The second delicate point is the passage

$$\frac{1+q^2+\cdots+q^{2n-2}} {1+q+\cdots+q^{n-1}} = \frac{q^n+1}{q+1}.$$

Expanding from the geometric-series formulas verifies that no factor is lost:

$$\frac{q^{2n}-1}{q^2-1} = \frac{(q^n-1)(q^n+1)} {(q-1)(q+1)}.$$

Cancelling exactly one factor $q^n-1$ and one factor $q-1$ yields the claimed quotient.

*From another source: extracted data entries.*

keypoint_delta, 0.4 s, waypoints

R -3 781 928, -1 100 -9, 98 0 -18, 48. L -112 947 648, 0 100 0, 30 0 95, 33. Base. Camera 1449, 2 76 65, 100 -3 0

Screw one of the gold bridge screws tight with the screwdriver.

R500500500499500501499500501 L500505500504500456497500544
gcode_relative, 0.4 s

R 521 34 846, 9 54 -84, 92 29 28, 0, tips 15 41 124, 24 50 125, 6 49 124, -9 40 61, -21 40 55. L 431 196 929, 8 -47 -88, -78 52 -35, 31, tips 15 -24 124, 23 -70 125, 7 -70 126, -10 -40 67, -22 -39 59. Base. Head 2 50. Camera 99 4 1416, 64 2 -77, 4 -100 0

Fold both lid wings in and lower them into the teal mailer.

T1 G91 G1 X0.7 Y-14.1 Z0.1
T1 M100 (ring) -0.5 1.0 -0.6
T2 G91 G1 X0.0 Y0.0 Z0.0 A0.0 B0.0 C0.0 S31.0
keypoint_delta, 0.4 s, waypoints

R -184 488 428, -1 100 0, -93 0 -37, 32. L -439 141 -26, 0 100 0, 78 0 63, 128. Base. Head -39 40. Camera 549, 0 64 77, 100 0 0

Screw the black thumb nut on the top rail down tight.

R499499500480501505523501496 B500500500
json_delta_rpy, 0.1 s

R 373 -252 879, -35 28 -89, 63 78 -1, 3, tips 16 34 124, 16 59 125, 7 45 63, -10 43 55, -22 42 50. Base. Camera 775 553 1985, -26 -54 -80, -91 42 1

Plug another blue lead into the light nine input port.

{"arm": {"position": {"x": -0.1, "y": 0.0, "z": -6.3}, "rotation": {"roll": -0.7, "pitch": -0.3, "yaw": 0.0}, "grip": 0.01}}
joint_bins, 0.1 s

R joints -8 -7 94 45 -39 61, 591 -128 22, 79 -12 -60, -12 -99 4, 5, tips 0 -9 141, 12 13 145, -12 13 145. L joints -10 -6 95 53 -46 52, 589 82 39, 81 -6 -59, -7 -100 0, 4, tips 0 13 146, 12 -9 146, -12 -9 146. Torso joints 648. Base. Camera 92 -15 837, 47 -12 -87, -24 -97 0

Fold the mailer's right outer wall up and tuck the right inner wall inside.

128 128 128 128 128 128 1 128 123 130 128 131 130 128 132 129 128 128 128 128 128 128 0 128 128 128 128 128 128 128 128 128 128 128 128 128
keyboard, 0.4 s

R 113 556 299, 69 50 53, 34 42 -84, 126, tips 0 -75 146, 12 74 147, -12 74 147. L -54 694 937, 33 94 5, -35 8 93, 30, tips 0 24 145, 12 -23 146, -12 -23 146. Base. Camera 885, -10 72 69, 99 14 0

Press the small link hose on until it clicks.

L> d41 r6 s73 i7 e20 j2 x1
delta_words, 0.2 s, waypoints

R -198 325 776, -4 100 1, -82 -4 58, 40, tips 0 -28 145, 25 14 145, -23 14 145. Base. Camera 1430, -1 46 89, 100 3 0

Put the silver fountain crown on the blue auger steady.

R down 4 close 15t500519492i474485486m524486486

The third delicate point is necessity for even $n$. Taking $q=2$ gives

$$\frac{q^n+1}{q+1} = \frac{2^n+1}{3}.$$

For even $n$,

$$2^n\equiv1\pmod3,$$

hence $2^n+1\equiv2\pmod3$, so the quotient is not an integer. This produces an explicit counterexample.

Alternative Approaches

After reducing to an integer ratio $q$, one may regard

$$1+q+\cdots+q^{n-1}$$

as the cyclotomic factor corresponding to the divisor $q^n-1$. Then

$$1+q^2+\cdots+q^{2n-2} = \frac{q^{2n}-1}{q^2-1},$$

and the question becomes whether the factor $q^n-1$ cancels completely. The remaining quotient is again $(q^n+1)/(q+1)$, whose integrality is equivalent to the polynomial divisibility $q+1\mid q^n+1$.

Another approach uses polynomial division directly. For odd $n$,

$$q^n+1=(q+1)(q^{n-1}-q^{n-2}+\cdots-q+1),$$

which immediately yields divisibility. For even $n$, substituting $q=-1$ shows that $q+1$ cannot divide $q^n+1$. The main solution is preferable because it connects the original arithmetic problem directly to the quotient of the two geometric sums and treats sufficiency and necessity in a unified computation.